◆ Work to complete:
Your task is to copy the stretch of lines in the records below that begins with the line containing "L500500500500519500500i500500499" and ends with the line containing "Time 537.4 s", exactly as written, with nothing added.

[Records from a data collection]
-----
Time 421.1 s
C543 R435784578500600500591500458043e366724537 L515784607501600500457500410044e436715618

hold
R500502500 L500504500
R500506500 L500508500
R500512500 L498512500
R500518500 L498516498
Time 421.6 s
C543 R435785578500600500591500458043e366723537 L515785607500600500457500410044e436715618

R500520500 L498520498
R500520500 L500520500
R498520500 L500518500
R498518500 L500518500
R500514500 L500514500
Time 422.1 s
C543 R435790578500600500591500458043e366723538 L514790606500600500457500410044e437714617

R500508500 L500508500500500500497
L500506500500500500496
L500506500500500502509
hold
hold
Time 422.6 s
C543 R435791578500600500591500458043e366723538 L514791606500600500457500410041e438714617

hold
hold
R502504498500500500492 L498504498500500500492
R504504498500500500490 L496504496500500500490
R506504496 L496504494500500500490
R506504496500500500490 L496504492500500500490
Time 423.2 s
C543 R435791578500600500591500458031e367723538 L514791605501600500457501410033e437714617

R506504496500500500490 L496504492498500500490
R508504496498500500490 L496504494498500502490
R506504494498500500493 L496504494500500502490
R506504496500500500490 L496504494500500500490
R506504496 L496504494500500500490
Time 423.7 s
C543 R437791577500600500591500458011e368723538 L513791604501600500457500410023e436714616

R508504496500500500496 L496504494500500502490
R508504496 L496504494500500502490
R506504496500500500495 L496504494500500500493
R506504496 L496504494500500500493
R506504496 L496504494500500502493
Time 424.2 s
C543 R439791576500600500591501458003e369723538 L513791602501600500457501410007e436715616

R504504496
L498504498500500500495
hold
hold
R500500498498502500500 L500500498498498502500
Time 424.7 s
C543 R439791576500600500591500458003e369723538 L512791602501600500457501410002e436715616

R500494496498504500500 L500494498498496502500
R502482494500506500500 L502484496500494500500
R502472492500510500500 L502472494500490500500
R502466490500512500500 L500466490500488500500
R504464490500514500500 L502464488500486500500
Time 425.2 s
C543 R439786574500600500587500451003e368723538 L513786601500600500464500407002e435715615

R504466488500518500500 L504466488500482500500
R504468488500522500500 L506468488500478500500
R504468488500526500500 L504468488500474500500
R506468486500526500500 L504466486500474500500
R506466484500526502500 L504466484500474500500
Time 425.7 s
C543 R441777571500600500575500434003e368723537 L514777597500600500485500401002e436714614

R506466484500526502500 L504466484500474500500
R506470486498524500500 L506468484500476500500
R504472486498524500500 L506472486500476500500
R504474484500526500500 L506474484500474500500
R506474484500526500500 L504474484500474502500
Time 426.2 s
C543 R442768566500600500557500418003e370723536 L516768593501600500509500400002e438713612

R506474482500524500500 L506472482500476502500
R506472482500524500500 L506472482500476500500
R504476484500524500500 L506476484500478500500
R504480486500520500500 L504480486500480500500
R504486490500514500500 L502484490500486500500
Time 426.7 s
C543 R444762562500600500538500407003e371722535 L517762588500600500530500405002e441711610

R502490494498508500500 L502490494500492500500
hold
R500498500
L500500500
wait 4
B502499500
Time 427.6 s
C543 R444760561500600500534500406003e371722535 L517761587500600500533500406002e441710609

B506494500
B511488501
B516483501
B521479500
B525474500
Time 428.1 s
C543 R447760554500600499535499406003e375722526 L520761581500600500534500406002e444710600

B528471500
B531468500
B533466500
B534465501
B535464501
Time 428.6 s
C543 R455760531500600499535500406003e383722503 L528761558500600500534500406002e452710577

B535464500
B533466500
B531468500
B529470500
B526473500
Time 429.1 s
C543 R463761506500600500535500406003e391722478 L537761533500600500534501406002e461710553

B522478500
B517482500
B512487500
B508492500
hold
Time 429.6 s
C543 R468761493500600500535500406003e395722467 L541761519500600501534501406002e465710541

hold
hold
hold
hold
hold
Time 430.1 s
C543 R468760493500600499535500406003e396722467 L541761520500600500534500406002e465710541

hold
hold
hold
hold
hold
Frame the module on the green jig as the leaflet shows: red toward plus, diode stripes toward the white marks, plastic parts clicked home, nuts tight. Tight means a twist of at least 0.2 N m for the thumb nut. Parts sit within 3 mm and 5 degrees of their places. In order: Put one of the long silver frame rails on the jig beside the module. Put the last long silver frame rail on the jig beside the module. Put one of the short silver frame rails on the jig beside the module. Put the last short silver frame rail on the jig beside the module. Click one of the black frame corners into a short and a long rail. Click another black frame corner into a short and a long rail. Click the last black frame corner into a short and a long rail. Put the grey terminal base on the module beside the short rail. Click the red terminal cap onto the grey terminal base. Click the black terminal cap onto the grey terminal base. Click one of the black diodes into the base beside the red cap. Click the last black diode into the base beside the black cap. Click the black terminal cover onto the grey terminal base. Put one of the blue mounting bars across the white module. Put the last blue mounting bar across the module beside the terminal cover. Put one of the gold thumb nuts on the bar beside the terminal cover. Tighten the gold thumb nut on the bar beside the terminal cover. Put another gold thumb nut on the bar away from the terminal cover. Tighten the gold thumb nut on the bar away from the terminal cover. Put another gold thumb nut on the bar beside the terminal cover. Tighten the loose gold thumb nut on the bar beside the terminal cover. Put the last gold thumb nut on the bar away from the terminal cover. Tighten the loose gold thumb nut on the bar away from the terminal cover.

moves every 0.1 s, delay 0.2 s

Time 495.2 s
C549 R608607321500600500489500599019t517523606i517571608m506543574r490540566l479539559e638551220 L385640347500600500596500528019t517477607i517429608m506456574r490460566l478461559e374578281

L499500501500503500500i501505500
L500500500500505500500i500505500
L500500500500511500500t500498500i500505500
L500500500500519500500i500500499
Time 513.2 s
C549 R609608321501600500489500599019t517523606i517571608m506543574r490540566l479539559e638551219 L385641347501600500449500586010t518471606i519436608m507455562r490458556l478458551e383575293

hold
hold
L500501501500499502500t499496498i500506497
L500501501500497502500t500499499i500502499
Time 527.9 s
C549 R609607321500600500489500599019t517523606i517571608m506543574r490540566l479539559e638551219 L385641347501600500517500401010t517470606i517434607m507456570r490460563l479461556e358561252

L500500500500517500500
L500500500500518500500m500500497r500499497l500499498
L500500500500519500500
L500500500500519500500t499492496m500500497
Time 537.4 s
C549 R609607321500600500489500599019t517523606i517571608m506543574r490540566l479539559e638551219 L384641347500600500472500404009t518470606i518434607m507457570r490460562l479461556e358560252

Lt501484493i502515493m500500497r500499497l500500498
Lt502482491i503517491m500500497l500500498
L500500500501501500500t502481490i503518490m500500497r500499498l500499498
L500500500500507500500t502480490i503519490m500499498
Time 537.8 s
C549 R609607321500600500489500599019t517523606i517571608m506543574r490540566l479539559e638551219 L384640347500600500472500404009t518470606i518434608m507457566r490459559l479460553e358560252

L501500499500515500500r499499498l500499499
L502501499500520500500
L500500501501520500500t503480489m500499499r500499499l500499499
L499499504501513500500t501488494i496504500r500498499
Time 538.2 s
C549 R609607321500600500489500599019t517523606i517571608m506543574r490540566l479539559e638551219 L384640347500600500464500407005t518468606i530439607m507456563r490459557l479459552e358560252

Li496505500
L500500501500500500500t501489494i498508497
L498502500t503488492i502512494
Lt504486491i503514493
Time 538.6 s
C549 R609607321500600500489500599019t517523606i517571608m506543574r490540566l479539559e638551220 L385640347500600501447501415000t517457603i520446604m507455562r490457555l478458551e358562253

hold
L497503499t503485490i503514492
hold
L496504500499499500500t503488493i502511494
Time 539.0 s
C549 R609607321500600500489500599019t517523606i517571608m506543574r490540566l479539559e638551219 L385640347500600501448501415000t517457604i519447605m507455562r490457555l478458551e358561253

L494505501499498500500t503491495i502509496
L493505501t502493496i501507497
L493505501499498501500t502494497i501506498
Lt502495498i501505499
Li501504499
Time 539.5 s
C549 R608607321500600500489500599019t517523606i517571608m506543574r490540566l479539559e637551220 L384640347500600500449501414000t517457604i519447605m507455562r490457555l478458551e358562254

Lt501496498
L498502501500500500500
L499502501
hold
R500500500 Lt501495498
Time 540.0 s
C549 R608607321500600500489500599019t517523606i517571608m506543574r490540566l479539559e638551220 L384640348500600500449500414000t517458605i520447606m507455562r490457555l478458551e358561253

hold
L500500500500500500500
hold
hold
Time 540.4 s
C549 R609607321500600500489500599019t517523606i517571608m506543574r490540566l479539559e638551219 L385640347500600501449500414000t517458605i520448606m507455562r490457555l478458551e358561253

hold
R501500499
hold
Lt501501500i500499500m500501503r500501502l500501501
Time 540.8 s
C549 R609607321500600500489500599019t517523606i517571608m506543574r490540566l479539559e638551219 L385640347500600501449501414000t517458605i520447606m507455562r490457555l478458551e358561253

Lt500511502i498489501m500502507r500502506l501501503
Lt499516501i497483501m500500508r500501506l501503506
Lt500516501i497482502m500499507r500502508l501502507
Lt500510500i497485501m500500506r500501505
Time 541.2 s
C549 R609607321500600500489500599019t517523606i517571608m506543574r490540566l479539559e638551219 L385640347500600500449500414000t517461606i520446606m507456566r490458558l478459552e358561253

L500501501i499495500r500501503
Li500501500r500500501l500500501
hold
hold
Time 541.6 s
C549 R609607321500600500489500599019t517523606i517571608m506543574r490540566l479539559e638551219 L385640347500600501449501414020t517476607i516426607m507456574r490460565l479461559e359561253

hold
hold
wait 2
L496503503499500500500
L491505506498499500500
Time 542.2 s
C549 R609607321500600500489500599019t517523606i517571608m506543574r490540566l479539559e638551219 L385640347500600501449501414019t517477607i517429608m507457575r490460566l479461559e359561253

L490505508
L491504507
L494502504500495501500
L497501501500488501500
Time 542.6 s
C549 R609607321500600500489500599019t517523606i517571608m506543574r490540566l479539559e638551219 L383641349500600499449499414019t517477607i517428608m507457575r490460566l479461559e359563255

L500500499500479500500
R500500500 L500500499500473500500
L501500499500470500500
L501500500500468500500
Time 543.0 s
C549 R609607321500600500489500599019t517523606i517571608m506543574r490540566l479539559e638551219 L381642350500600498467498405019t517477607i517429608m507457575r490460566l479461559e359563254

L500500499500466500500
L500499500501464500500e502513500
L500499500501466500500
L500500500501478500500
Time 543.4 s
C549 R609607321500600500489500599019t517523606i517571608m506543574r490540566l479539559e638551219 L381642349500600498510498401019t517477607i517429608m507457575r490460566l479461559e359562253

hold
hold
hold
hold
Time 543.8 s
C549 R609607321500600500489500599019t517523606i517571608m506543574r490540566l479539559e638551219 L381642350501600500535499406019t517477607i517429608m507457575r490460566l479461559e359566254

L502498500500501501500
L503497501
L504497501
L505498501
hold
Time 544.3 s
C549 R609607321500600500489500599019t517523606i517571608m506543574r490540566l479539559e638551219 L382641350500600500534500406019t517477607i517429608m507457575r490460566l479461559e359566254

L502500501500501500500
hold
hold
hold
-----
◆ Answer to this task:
L500500500500519500500i500500499
Time 513.2 s
C549 R609608321501600500489500599019t517523606i517571608m506543574r490540566l479539559e638551219 L385641347501600500449500586010t518471606i519436608m507455562r490458556l478458551e383575293

hold
hold
L500501501500499502500t499496498i500506497
L500501501500497502500t500499499i500502499
Time 527.9 s
C549 R609607321500600500489500599019t517523606i517571608m506543574r490540566l479539559e638551219 L385641347501600500517500401010t517470606i517434607m507456570r490460563l479461556e358561252

L500500500500517500500
L500500500500518500500m500500497r500499497l500499498
L500500500500519500500
L500500500500519500500t499492496m500500497
Time 537.4 s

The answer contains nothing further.